My current thinking is that a container-centric (as opposed to VM-centric) infrastructure is the way to go--that way I can just throw CoreOS or whatever on the bare metal nodes and migrate containers as needed.
"As we finalize our installation setup for CoreOS this next week (after plowing through Ubuntu, Debian and CentOS)"
Pity he doesn't elaborate on that. I understand that CoreOS is his choice, but it would be nice to know why the other distros aren't.
Do I want to work out and fix all the issues to get this distro working, or do I want it to work and move on to the other gotchas?

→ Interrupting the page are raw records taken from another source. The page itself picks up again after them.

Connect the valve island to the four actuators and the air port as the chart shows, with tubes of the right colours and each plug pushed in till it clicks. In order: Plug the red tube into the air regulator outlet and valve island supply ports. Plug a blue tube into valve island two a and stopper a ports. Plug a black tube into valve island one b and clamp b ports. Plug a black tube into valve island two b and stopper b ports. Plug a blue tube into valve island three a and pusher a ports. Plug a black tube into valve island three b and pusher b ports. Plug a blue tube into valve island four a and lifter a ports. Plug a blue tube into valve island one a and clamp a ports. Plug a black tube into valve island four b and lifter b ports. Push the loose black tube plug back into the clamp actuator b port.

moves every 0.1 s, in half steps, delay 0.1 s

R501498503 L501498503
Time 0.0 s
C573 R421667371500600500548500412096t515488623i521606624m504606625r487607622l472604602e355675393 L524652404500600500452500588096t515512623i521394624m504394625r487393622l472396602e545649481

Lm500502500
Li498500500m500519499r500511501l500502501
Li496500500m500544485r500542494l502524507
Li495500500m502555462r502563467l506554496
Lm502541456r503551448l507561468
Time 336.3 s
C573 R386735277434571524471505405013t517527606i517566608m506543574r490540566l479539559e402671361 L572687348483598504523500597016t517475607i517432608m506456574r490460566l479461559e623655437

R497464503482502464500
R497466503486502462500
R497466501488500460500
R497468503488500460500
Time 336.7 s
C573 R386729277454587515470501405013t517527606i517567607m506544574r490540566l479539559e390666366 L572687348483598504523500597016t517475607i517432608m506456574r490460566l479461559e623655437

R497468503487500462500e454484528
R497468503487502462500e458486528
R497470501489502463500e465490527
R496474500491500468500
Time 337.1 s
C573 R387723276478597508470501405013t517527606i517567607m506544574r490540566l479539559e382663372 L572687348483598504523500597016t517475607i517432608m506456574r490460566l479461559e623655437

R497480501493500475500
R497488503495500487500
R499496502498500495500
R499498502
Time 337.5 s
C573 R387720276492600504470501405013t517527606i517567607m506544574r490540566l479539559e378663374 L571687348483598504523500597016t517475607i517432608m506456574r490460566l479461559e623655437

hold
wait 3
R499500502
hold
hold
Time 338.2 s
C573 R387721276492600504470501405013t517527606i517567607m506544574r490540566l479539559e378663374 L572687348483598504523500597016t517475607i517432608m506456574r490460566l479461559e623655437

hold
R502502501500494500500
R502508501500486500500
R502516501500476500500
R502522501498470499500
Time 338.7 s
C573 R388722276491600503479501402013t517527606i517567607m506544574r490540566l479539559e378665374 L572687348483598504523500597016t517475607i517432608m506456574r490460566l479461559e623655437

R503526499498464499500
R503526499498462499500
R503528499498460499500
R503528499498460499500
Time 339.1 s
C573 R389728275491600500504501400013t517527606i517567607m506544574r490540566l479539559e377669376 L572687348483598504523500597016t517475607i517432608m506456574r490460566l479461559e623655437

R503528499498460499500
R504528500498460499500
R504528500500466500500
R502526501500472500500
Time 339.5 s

A fellow developer tried to get me into openstack a little over three years ago, and when I looked, it was far too enterprise for my tastes, but I care more about code than the devops and managing servers.
So yeah, as you suggested, if you install Linux on your computer, the Linux Kernel is running on the bare metal.
Another example is deploying hypervisors: Test suites for OpenStack are run against many different versions by using OpenStack to deploy the systems to test. HP's OpenStack distribution uses it as a deployment mechanism, taking over and managing the nodes of the OpenStack cluster from a small initial cluster.
Someone tell me if I'm wrong :-)
This would mean he could give two hoots about virtualisation, I guess his concern would be automated deployment and network allocation, along with monitoring.
edit : why not dedicated ? ...because you can have containers running on "bare metal"
Bare metal implies dedicated hardware.
...as I read through the article is sounds like it was probably around bare-metal needs - still, elaboration would be nice here :)
The Ironic guys are amazing, really great people to work with. The guys in IRC are good at working with us.
Just hope we can provide some value to the project as well to return the favor.
From what I recall the documentation left a ton to be desired. Just trying to figure out how Neutron and their "VPC" equivalent was supposed to be implemented left more questions than answers :|
Given that's the offering, it doesn't surprise me a bit they didn't go with OpenStack. That said, I guess they think running containers on bare metal is a better way to roll.
Openstack really isnt appropriate for this type of scenario, unless their original goal was to use KVM machines to add some extra security / multi-tenancy.
OpenStack no longer behaves like a nimble startup and may no longer be the right option for someone looking for a quick, iterative development process. I'd question if any startup should really be a consumer of OpenStack at this point.
If OpenStack doesn't solve the startup's future needs right now, the startup's future need will come sooner than the features needed in OpenStack. Contributing upstream will have too great an opportunity cost. The only legitimate options for such companies are not to use OpenStack or maintain their own fork.
Right now, at the rate of innovation and improvement currently in OpenStack and the processes necessary for participating in the community, I'd argue that if a startup consuming OpenStack has resources to dedicate toward upstream development and baby-sitting that process, that they're either A) Not a startup, or B) a failing startup.
No startup should be rolling their own cloud, any more than they should be putting together their own Linux kernel. Go public, or if you MUST be on your own metal, use a turnkey solution like Metacloud or Nebula (and let them manage it for you).